FOR IMMEDIATE RELEASE

ADVANCED ENERGY COMPLETES ACQUISITION OF AERA JAPAN LTD.

FORT COLLINS, COLORADO (JANUARY 22, 2002)--Advanced Energy Industries, Inc. (Nasdaq: AEIS) announced today that it has completed the acquisition of Aera Japan Ltd. in a cash transaction valued at approximately $78 million, including cash at closing and debt assumed. Aera is based in Hachioji, Japan and is a leading supplier of mass flow controllers to the semiconductor capital equipment industry.

"Aera provides Advanced Energy with a key leadership position in the gas delivery market," said Doug Schatz, Chairman and Chief Executive Officer of Advanced Energy. "Aera's products are recognized by semiconductor equipment manufacturers and device makers around the world for their consistent high performance and dependability. In addition, Aera provides a solid platform for Advanced Energy in Asia, centered in Japan, that will help us support our combined products more efficiently, while providing the critical mass for co-development with our customers in Asia."

Aera's products expand Advanced Energy's offering of critical sub-system solutions that enable the plasma-based manufacturing process used in the manufacture of semiconductors. Advanced Energy's current product offering includes components for power delivery and control, remote plasma clean, temperature sensing, temperature management, process instrumentation, and an emerging technology in mass flow control acquired through the purchase of EMCO in January 2001.

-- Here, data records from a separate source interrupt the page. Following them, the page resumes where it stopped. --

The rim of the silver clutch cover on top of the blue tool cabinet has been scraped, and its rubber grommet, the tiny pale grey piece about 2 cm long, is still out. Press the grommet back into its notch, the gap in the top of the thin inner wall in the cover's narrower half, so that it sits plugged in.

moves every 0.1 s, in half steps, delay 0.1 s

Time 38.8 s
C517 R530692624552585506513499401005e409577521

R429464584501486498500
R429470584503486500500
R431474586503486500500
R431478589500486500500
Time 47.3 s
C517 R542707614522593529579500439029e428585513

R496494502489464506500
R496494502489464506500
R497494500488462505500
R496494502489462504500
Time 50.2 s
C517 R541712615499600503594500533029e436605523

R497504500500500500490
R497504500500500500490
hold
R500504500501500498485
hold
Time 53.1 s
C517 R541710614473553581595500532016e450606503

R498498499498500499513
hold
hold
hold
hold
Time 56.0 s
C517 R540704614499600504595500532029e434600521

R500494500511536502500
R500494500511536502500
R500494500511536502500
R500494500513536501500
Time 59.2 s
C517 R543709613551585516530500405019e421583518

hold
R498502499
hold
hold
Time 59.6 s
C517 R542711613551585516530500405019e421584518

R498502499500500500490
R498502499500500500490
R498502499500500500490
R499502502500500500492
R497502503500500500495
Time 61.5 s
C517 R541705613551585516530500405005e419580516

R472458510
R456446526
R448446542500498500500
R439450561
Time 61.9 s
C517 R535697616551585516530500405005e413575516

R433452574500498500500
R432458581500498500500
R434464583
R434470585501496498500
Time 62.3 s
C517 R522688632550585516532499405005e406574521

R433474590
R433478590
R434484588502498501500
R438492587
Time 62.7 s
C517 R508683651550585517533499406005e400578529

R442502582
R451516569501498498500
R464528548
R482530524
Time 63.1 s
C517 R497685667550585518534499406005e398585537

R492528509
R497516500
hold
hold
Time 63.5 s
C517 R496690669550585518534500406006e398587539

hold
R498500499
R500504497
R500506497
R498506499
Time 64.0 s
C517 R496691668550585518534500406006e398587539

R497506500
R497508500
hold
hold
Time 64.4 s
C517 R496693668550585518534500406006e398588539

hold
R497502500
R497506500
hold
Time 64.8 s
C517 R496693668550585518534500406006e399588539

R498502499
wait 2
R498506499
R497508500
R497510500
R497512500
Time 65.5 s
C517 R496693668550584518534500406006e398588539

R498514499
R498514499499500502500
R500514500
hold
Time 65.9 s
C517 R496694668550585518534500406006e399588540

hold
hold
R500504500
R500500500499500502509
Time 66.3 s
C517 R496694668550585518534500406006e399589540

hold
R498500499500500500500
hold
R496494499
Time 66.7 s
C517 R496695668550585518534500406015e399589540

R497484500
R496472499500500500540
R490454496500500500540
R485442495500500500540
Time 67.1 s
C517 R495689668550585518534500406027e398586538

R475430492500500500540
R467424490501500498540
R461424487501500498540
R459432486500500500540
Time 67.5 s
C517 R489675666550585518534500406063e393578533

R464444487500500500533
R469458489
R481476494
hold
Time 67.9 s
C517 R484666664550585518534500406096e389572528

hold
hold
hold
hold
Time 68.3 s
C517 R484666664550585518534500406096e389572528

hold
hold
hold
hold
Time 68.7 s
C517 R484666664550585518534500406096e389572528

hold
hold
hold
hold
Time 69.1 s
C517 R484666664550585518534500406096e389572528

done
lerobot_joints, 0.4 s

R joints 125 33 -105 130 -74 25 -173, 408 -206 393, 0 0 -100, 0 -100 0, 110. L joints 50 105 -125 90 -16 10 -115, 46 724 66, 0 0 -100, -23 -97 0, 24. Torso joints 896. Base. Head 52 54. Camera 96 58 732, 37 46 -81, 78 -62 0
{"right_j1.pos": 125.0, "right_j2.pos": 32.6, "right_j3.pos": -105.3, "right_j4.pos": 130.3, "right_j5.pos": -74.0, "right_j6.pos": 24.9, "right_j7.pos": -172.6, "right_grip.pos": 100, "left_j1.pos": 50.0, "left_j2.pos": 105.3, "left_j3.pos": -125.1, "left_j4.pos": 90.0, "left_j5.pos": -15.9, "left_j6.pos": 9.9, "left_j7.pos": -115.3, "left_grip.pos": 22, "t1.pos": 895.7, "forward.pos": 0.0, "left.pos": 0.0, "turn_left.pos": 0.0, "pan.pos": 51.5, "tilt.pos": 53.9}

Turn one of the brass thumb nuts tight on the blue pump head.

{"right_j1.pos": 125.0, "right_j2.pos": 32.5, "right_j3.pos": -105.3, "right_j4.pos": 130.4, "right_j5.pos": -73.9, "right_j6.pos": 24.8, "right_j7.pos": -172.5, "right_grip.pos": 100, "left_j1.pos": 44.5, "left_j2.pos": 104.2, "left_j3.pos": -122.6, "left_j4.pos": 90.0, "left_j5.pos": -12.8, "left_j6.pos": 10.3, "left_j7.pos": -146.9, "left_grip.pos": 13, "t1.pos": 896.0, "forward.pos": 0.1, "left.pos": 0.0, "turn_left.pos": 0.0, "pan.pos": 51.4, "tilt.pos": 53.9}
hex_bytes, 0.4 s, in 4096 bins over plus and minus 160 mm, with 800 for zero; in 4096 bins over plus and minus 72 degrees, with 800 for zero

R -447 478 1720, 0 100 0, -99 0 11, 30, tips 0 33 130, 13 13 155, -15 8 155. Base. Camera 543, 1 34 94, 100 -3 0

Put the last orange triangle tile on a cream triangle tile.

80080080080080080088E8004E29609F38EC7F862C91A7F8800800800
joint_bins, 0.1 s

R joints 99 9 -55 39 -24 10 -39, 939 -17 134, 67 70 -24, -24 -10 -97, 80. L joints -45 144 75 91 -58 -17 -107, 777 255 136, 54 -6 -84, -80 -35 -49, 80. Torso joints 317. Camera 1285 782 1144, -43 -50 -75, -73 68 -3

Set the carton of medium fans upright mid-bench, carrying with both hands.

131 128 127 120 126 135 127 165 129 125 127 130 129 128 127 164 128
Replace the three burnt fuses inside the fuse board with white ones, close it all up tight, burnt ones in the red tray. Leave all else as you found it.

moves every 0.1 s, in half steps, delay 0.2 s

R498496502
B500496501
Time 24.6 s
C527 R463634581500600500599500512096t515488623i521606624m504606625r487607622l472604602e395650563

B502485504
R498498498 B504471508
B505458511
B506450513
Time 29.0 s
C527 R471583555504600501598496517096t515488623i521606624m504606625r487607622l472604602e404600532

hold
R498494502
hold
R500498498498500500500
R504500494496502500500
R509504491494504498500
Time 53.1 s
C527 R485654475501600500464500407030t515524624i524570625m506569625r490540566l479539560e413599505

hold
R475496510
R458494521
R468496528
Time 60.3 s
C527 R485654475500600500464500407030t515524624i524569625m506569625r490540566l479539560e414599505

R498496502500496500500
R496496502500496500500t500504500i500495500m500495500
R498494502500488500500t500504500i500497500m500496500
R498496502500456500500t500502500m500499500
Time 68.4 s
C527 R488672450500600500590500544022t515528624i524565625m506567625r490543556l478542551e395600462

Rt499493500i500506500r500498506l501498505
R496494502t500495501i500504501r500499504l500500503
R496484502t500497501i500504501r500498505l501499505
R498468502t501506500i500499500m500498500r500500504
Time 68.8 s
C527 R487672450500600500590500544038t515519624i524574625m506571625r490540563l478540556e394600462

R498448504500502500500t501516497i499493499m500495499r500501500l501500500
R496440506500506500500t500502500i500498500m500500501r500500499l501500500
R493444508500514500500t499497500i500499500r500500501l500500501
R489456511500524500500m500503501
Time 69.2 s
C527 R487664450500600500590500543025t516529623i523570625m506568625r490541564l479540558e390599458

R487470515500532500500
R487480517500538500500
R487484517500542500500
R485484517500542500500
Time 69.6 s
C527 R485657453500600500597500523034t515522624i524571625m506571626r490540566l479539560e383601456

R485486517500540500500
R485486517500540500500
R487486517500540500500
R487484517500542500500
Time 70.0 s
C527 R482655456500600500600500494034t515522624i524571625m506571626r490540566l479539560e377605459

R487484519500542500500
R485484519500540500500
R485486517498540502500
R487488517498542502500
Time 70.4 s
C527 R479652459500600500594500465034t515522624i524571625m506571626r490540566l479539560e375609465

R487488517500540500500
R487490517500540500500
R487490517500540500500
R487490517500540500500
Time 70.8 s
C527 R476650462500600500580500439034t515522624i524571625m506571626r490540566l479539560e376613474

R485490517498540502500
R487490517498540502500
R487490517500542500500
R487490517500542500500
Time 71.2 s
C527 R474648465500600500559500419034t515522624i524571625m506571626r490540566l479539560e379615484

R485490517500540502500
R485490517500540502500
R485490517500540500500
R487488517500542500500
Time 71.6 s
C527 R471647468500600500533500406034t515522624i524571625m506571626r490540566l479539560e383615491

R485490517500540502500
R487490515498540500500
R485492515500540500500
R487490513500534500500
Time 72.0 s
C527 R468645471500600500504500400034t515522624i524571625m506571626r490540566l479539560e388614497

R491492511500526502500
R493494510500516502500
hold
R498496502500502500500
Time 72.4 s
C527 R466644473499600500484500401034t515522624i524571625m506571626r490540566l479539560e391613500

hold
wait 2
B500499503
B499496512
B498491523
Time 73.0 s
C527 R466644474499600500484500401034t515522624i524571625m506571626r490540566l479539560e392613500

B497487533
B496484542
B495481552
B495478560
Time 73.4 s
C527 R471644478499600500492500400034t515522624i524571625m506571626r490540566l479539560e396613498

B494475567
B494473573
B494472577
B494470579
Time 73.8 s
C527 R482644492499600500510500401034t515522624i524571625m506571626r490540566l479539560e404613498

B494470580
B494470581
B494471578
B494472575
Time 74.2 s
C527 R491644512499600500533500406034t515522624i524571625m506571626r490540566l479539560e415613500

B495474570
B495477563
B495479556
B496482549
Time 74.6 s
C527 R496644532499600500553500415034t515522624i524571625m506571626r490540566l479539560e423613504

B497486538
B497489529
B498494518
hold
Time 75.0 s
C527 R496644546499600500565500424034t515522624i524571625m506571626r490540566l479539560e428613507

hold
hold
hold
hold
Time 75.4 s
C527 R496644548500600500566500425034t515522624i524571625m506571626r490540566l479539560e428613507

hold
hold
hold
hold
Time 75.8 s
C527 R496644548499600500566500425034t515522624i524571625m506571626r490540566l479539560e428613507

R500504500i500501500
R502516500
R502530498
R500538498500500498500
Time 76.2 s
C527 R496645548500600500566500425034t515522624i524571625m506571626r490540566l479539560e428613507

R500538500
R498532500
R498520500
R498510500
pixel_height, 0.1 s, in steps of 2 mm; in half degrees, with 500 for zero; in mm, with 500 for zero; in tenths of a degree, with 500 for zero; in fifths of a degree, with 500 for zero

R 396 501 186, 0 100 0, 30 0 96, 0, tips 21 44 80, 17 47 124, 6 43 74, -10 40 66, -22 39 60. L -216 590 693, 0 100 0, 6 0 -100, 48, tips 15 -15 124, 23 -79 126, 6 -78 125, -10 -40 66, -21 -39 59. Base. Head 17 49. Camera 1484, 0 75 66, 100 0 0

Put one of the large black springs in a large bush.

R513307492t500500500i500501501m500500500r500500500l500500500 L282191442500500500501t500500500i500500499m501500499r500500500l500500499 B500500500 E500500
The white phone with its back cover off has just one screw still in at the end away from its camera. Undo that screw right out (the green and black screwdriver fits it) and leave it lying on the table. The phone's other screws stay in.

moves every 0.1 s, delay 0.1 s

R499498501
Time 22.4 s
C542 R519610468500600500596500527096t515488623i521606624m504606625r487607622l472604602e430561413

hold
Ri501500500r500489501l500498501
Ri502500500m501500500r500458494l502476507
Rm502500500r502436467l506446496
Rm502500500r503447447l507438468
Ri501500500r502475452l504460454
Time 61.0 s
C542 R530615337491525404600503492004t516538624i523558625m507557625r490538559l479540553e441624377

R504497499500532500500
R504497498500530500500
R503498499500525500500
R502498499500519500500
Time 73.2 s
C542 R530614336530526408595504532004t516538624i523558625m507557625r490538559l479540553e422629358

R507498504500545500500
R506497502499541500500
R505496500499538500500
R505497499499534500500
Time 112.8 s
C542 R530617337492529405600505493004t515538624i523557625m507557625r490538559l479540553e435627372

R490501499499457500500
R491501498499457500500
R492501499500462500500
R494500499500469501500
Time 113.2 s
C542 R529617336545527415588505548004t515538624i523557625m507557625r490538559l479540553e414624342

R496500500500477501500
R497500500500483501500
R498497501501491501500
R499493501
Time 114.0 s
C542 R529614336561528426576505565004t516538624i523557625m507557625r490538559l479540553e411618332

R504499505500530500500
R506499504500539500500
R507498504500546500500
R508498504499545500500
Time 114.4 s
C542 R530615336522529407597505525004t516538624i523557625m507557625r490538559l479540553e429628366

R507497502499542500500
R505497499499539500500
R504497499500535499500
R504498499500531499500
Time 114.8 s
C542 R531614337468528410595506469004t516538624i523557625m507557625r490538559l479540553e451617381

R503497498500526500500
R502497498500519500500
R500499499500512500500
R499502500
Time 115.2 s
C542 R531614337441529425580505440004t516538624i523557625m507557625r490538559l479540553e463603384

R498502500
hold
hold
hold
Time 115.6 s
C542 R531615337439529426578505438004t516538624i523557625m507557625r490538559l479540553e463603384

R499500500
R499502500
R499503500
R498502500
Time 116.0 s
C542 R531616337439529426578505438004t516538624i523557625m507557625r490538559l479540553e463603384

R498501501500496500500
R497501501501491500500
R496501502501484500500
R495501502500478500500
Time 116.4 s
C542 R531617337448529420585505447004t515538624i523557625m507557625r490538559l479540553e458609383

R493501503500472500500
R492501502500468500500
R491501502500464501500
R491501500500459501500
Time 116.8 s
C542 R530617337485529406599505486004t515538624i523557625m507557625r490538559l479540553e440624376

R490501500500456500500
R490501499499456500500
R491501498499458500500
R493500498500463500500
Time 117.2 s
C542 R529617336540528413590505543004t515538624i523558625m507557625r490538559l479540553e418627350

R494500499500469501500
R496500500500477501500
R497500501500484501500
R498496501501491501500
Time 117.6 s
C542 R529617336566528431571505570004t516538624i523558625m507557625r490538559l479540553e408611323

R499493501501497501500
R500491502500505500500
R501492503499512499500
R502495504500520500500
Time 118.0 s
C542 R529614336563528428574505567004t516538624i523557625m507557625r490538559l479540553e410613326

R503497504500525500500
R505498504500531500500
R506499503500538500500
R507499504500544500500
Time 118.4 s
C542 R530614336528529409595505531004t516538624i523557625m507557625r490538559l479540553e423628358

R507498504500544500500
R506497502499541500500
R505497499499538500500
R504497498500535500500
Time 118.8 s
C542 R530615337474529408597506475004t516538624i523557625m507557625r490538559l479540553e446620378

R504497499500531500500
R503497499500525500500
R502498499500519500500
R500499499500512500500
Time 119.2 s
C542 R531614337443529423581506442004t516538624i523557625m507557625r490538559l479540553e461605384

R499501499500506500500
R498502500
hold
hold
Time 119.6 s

Aera was founded in 1976 as Nippon Tylan, and later renamed Aera in 1996. The company provides the semiconductor industry with a broad range of efficient, reliable and accurate process control equipment and support. Aera's product lines include digital mass flow controllers, pressure-based mass flow controllers, liquid mass flow controllers, ultrasonic liquid flow meters and liquid vapor delivery systems. For the fiscal year ended June 2001, revenues were $114 million and operating income was $17 million. The company employs 205 people with offices in 6 locations worldwide, including Aera Corporation, its US headquarters in Austin, Texas.


ABOUT ADVANCED ENERGY

Advanced Energy is a global leader in the development, marketing, and support of technology solutions that are critical in the manufacture of semiconductors, data storage products, and flat panel displays as well as in applications that involve surface modification and process power control. Original equipment manufacturers (OEMs) and end-users around the world depend on AE products when plasma-based technology plays a central role in their manufacturing process. AE offers a comprehensive line of technology solutions including power conversion and control systems, process monitoring and control tools, ion-beam sources, dynamic temperature control products, and plasma abatement systems. AE technology solutions are sold and supported globally by direct offices, representatives, and distributors. Founded in 1981, AE is a publicly held company traded on Nasdaq National Market under the symbol AEIS.

SAFE HARBOR STATEMENT

This press release contains forward-looking statements within the meaning of the Private Securities Litigation Reform Act of 1995. These forward-looking statements represent the company's reasonable judgments with respect to future events, but are subject to risks and uncertainties that could cause actual results to differ materially from those described in the forward-looking statements. Among the factors that could cause such different results are: the volatility and cyclicality of the semiconductor and semiconductor capital equipment industries, fluctuations in quarterly and annual revenues and operating results, Advanced Energy's ongoing ability to develop new products in a highly competitive industry characterized by increasingly rapid technological changes, our ability to successfully integrate Aera's operations; unanticipated integration costs or substantial diversion of management's attention; and the possibility that the projections on which the companies relied to determine the advisability of the merger ultimately might not prove to have been accurate These and other cautionary statements are set forth in Advanced Energy's SEC reports, including annual reports on Form 10-K and quarterly reports on Form 10-Q. Advanced Energy Industries, Inc. assumes no obligation to update the information in this press release.